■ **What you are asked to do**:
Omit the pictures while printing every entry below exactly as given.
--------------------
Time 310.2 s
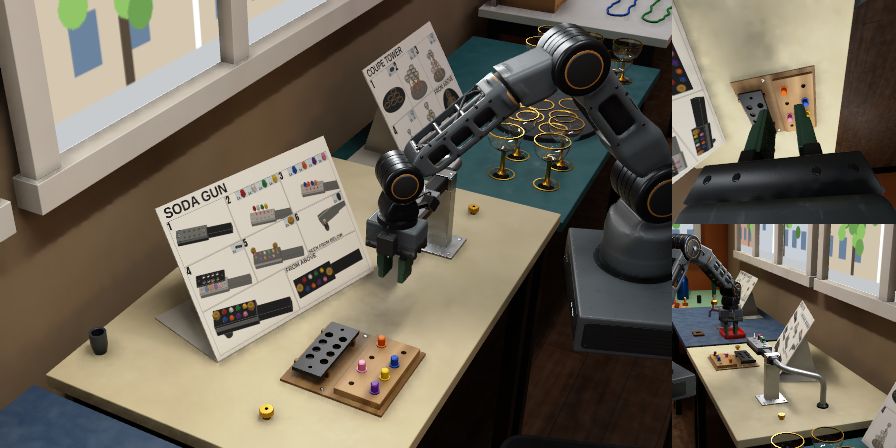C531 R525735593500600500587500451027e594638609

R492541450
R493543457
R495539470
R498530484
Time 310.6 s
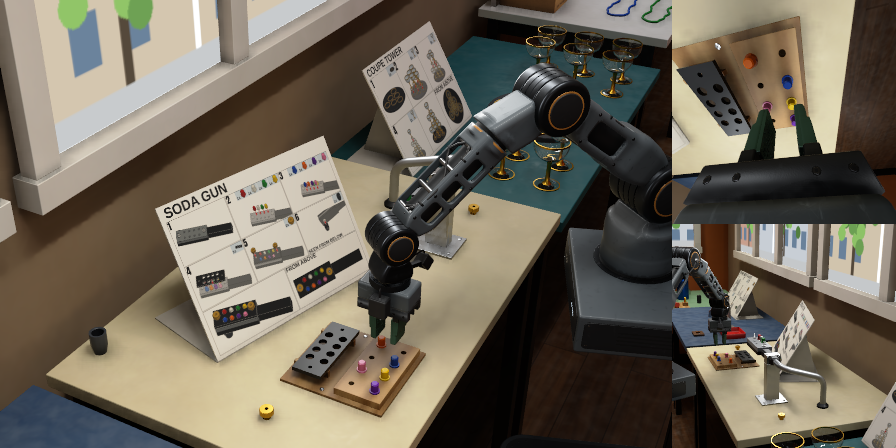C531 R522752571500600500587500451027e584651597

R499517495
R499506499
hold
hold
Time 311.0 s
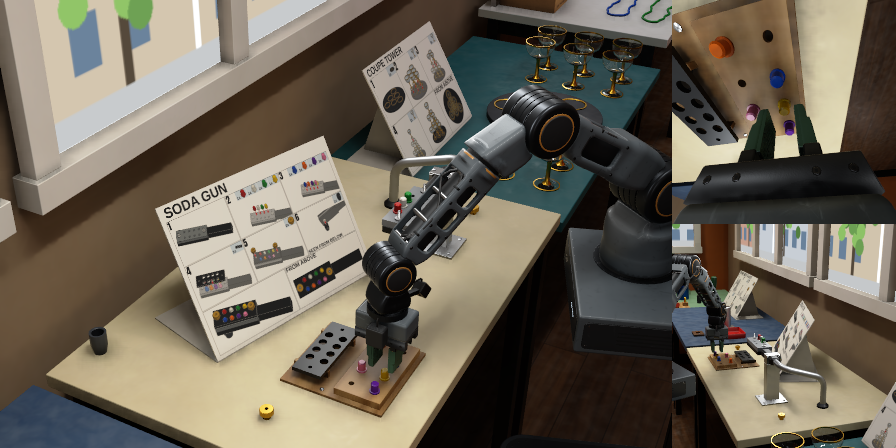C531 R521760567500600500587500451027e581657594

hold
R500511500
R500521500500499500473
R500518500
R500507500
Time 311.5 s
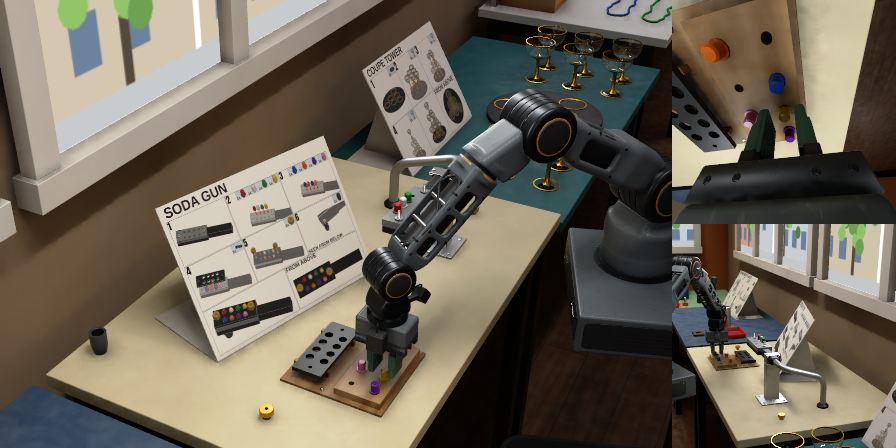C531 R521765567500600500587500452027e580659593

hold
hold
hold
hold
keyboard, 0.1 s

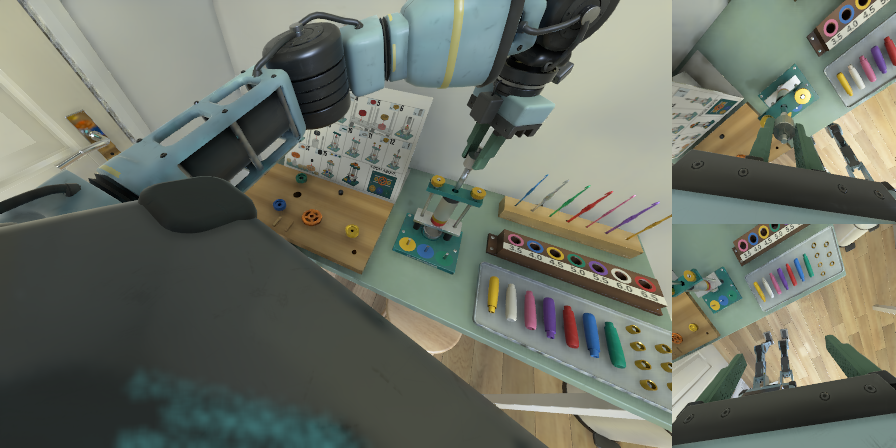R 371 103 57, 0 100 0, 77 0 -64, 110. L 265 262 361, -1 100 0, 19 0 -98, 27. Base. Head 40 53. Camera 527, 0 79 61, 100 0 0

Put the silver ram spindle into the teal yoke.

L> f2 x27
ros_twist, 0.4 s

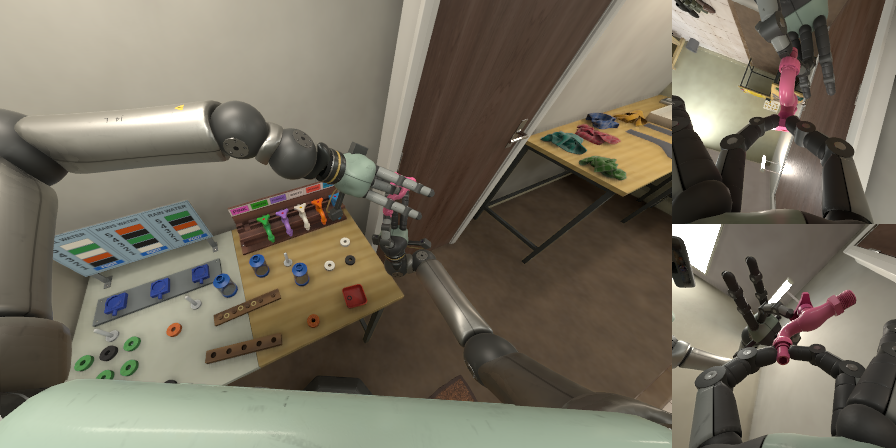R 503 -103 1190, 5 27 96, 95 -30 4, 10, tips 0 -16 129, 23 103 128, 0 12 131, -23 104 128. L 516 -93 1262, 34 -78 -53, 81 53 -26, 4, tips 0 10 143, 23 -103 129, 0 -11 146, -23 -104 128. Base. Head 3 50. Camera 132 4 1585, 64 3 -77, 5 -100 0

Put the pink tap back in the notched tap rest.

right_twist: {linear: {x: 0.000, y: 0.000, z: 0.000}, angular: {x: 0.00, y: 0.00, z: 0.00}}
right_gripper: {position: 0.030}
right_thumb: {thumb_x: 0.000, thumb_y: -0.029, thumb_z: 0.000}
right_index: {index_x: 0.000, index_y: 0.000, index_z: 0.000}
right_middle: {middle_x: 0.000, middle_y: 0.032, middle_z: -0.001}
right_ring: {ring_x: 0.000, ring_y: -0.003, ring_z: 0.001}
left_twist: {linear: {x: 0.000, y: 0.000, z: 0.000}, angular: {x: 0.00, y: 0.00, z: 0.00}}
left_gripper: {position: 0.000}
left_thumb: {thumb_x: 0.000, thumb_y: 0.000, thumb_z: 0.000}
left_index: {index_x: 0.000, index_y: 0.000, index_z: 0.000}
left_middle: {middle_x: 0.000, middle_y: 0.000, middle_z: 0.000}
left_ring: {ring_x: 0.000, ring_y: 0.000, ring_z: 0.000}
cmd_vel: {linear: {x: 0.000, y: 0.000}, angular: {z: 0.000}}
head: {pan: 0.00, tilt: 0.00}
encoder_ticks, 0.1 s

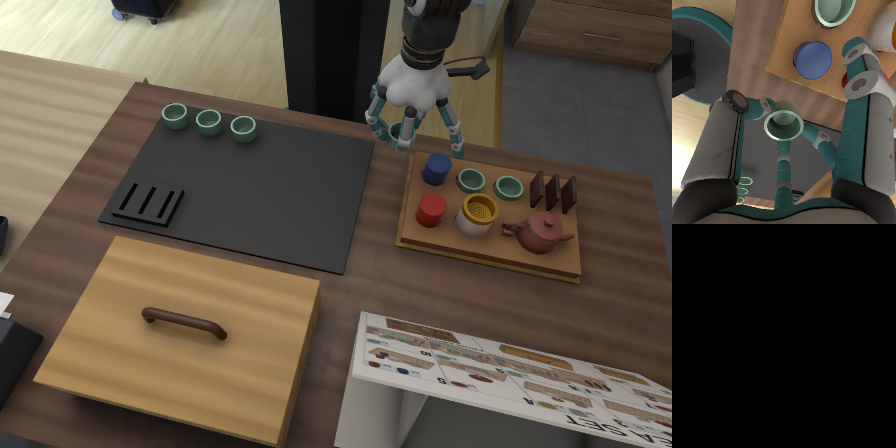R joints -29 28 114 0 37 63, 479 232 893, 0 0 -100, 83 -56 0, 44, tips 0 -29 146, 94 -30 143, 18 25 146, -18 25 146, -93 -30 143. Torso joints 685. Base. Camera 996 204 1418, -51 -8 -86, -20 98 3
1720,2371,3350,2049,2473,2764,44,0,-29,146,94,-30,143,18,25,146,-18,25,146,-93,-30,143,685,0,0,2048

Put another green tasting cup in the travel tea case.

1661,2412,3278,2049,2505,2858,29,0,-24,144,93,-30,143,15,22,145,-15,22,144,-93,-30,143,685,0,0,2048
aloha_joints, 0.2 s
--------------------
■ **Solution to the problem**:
Time 310.2 s
C531 R525735593500600500587500451027e594638609

R492541450
R493543457
R495539470
R498530484
Time 310.6 s
C531 R522752571500600500587500451027e584651597

R499517495
R499506499
hold
hold
Time 311.0 s
C531 R521760567500600500587500451027e581657594

hold
R500511500
R500521500500499500473
R500518500
R500507500
Time 311.5 s
C531 R521765567500600500587500452027e580659593

hold
hold
hold
hold
keyboard, 0.1 s

R 371 103 57, 0 100 0, 77 0 -64, 110. L 265 262 361, -1 100 0, 19 0 -98, 27. Base. Head 40 53. Camera 527, 0 79 61, 100 0 0

Put the silver ram spindle into the teal yoke.

L> f2 x27
ros_twist, 0.4 s

R 503 -103 1190, 5 27 96, 95 -30 4, 10, tips 0 -16 129, 23 103 128, 0 12 131, -23 104 128. L 516 -93 1262, 34 -78 -53, 81 53 -26, 4, tips 0 10 143, 23 -103 129, 0 -11 146, -23 -104 128. Base. Head 3 50. Camera 132 4 1585, 64 3 -77, 5 -100 0

Put the pink tap back in the notched tap rest.

right_twist: {linear: {x: 0.000, y: 0.000, z: 0.000}, angular: {x: 0.00, y: 0.00, z: 0.00}}
right_gripper: {position: 0.030}
right_thumb: {thumb_x: 0.000, thumb_y: -0.029, thumb_z: 0.000}
right_index: {index_x: 0.000, index_y: 0.000, index_z: 0.000}
right_middle: {middle_x: 0.000, middle_y: 0.032, middle_z: -0.001}
right_ring: {ring_x: 0.000, ring_y: -0.003, ring_z: 0.001}
left_twist: {linear: {x: 0.000, y: 0.000, z: 0.000}, angular: {x: 0.00, y: 0.00, z: 0.00}}
left_gripper: {position: 0.000}
left_thumb: {thumb_x: 0.000, thumb_y: 0.000, thumb_z: 0.000}
left_index: {index_x: 0.000, index_y: 0.000, index_z: 0.000}
left_middle: {middle_x: 0.000, middle_y: 0.000, middle_z: 0.000}
left_ring: {ring_x: 0.000, ring_y: 0.000, ring_z: 0.000}
cmd_vel: {linear: {x: 0.000, y: 0.000}, angular: {z: 0.000}}
head: {pan: 0.00, tilt: 0.00}
encoder_ticks, 0.1 s

R joints -29 28 114 0 37 63, 479 232 893, 0 0 -100, 83 -56 0, 44, tips 0 -29 146, 94 -30 143, 18 25 146, -18 25 146, -93 -30 143. Torso joints 685. Base. Camera 996 204 1418, -51 -8 -86, -20 98 3
1720,2371,3350,2049,2473,2764,44,0,-29,146,94,-30,143,18,25,146,-18,25,146,-93,-30,143,685,0,0,2048

Put another green tasting cup in the travel tea case.

1661,2412,3278,2049,2505,2858,29,0,-24,144,93,-30,143,15,22,145,-15,22,144,-93,-30,143,685,0,0,2048
aloha_joints, 0.2 s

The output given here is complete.